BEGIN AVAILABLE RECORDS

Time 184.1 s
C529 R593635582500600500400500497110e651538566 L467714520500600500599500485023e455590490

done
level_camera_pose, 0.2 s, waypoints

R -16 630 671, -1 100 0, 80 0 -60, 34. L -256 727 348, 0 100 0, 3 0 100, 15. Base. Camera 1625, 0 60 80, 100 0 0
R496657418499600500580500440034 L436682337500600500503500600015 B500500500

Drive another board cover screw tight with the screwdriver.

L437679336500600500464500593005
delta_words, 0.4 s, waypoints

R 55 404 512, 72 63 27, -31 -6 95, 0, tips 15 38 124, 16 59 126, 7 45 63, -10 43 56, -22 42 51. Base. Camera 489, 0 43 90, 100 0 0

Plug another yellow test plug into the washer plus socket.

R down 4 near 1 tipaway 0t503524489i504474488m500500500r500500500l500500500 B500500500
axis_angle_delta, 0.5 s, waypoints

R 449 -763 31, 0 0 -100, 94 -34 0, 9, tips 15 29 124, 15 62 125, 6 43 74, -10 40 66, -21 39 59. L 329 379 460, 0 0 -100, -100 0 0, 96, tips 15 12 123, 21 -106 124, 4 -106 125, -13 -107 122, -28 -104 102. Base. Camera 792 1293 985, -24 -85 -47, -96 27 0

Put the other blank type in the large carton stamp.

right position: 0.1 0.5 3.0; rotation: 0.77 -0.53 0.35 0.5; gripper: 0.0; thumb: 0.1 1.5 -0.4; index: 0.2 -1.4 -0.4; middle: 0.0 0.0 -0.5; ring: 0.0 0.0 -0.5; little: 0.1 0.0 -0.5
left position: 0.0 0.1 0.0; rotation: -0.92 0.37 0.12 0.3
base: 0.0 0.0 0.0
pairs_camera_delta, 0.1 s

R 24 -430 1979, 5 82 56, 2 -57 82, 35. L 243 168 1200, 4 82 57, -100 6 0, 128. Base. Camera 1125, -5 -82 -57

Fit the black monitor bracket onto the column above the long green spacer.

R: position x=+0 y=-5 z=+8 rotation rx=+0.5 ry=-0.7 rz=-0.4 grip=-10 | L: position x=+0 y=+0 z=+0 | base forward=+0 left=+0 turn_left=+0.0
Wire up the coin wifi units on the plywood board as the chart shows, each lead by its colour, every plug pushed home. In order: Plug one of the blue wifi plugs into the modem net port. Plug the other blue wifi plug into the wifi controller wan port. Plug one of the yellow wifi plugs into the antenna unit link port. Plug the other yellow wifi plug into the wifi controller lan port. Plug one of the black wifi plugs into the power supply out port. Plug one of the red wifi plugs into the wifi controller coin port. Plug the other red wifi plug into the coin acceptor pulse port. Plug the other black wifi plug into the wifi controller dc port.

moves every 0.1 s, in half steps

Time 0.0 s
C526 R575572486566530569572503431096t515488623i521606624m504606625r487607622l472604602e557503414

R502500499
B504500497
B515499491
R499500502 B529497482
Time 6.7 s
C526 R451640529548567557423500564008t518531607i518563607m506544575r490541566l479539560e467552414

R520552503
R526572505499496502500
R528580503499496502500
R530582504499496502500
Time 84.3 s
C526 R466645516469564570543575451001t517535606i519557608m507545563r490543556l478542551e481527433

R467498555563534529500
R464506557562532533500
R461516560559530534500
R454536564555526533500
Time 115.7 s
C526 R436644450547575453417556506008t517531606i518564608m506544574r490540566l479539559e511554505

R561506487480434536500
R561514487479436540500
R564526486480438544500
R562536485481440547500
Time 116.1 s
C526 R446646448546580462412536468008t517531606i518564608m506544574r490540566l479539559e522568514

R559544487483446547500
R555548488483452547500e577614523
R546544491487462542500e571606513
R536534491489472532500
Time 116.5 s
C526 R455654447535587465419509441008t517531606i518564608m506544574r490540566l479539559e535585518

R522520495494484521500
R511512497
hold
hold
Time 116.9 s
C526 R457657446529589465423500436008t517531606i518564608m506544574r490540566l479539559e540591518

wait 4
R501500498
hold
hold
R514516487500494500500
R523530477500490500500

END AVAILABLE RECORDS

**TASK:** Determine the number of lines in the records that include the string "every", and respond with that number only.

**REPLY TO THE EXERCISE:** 2